All PHI collected during calls is encrypted in transit and at rest. Call recordings are stored with access controls and auto-delete after 90 days per HIPAA minimum necessary standards.
Handoff Protocol
When the agent triggers a handoff — for clinical questions, distress, or explicit human request — Vapi initiates a warm transfer. Before connecting:
“Of course — let me connect you with one of our team members right now. They’ll be able to help you directly. Please hold for just a moment.”
Hold time: typically 8–15 seconds. The receiving staff member sees a screen-pop with the conversation summary and any slots that were in negotiation.
Result
Six months post-launch across all 14 locations:
The voice agent handled 72% of all inbound calls without human involvement — closely matching the predicted 86% automatable volume minus a buffer for edge cases and patient preference for human interaction.
After-hours bookings increased 340%. The agent handles calls 24/7. Patients who previously reached voicemail at 6:01pm can now book. This has been the single most remarked-upon change in patient satisfaction surveys.
New patient wait time fell from 11 days to 4 days. This is a counterintuitive result: the reduced wait time wasn’t from adding capacity — it was from freeing up front desk staff to actively manage the schedule, fill same-day cancellations, and handle recall outreach for overdue patients. When the scheduling queue is handled by the agent, staff can be proactive rather than reactive.
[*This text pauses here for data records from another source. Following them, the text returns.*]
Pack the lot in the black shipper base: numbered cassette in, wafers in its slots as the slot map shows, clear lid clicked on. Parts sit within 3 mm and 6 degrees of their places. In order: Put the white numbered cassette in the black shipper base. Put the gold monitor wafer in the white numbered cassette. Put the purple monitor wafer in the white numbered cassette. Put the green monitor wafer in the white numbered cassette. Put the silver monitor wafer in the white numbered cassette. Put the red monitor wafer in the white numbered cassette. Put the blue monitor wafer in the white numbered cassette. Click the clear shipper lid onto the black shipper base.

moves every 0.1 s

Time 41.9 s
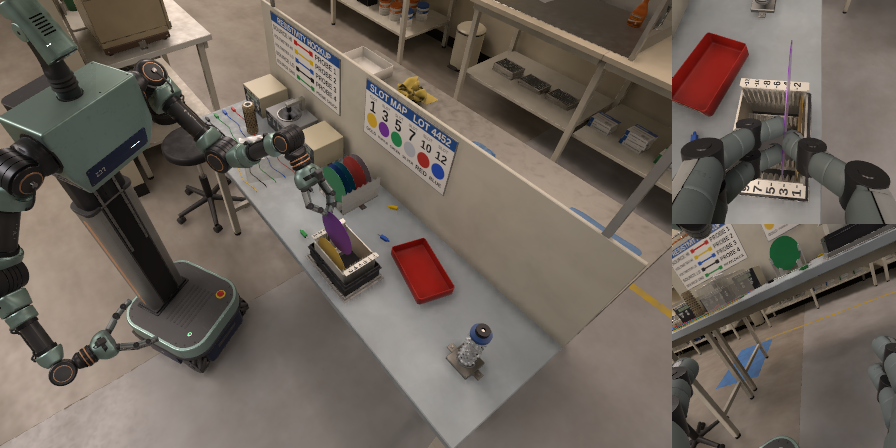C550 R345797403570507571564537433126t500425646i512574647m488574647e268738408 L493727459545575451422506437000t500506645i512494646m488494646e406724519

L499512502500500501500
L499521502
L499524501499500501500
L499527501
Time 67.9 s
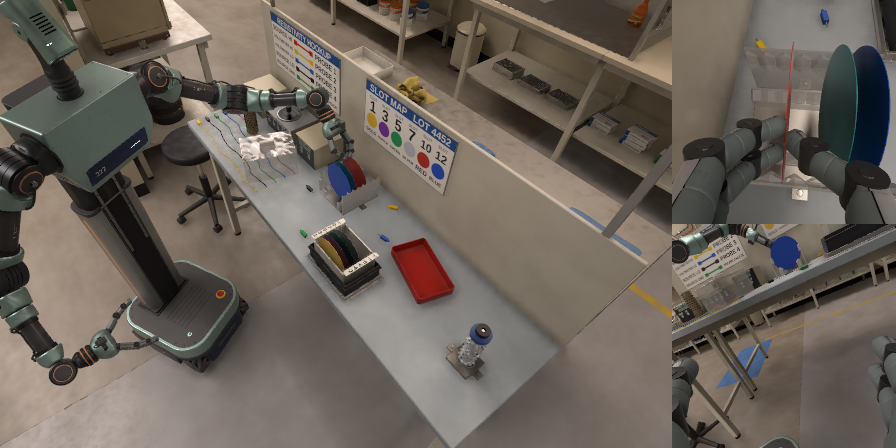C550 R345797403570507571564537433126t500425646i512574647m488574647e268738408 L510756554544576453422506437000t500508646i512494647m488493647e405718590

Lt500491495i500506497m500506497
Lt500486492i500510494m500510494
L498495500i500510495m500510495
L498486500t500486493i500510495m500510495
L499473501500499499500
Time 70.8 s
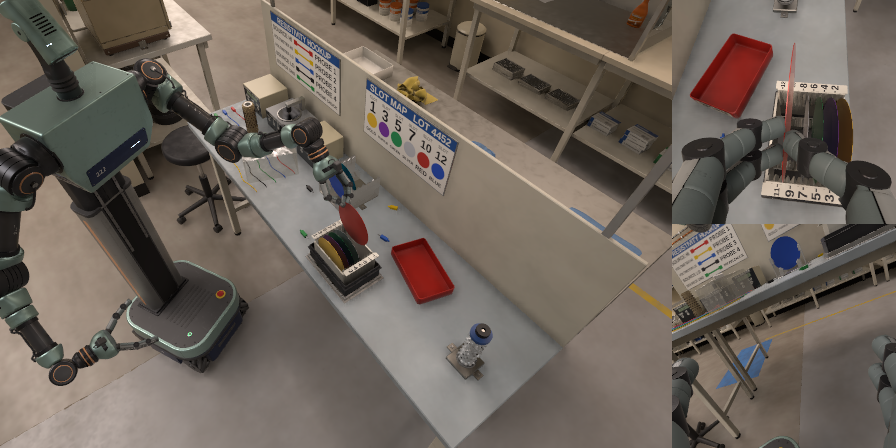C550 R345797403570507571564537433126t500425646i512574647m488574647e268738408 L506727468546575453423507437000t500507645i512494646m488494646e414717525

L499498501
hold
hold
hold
Estimated $140k/year in front desk labor savings — calculated as the reduction in hours spent on scheduling calls (68% of previous call volume × average handle time × blended hourly rate across 14 locations).
One material learning: the agent’s handoff to human for clinical questions was occasionally too aggressive in early testing — flagging questions about appointment prep instructions as “clinical” when they were really administrative. We refined the classification prompt with 40 real examples of each category. The false-positive handoff rate dropped from 14% to 3% in the first 30 days.
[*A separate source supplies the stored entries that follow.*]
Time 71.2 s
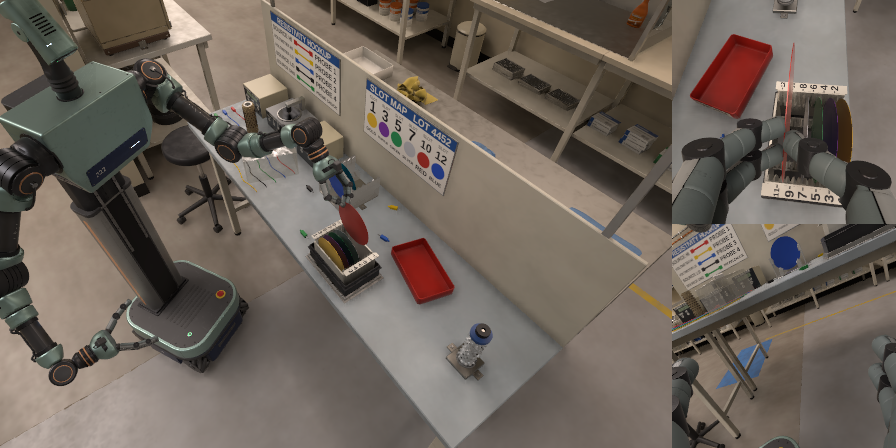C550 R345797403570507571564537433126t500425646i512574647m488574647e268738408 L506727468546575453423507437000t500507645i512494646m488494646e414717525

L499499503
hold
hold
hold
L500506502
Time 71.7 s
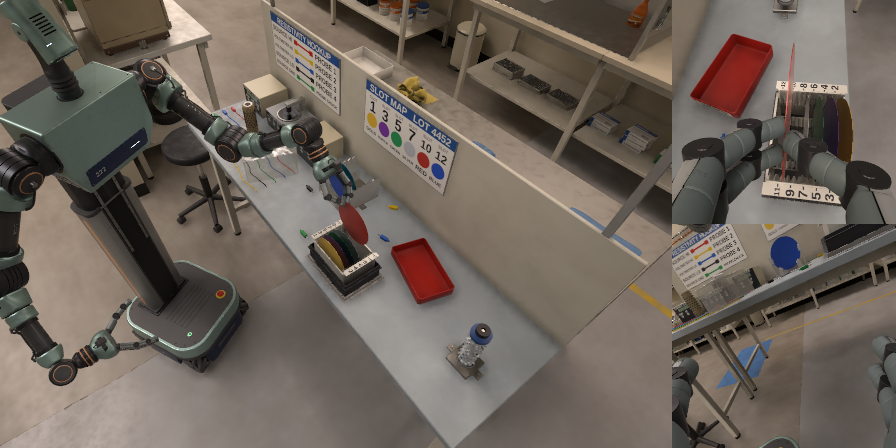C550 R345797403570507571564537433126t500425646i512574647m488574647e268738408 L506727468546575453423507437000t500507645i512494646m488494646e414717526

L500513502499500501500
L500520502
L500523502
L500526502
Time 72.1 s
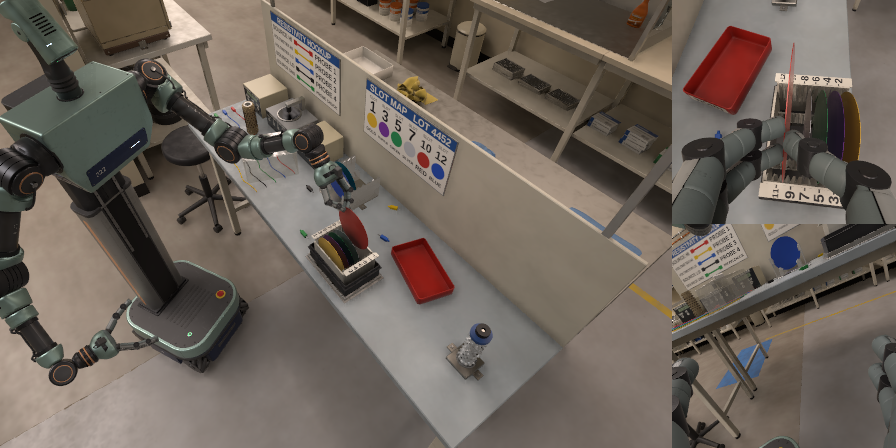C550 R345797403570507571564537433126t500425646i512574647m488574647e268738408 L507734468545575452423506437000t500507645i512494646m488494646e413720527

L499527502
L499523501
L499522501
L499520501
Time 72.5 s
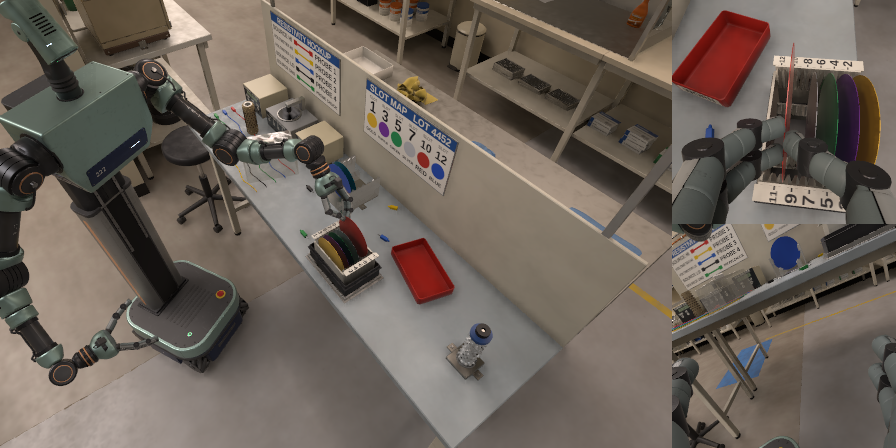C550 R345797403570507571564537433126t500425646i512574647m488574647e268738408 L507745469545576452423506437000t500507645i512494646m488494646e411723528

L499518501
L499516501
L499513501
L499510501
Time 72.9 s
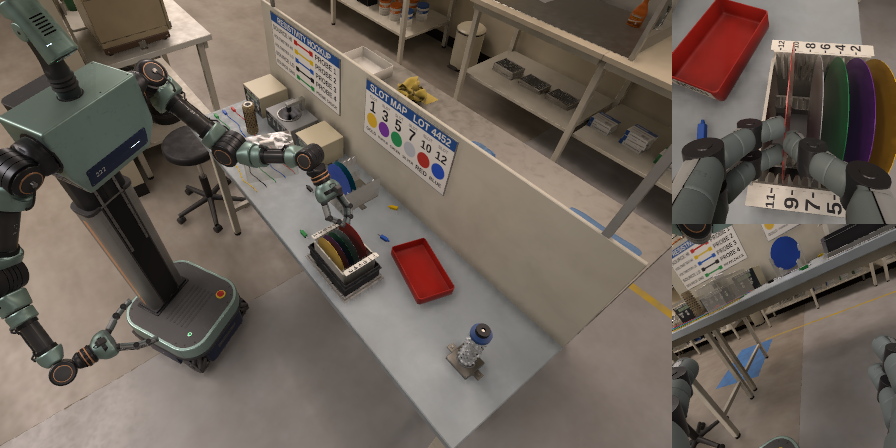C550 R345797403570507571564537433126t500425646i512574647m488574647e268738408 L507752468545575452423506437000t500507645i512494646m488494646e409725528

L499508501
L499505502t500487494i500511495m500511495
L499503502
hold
Voice AI for appointment scheduling is one of the highest-ROI AI applications available right now — the ROI is well-defined, the conversation flows are bounded, and the 24/7 availability unlock is genuinely transformative for businesses that close at 5 or 6pm. The most common mistake is building a glorified IVR. The key is a conversational model that can handle the messy, non-linear reality of how patients actually talk.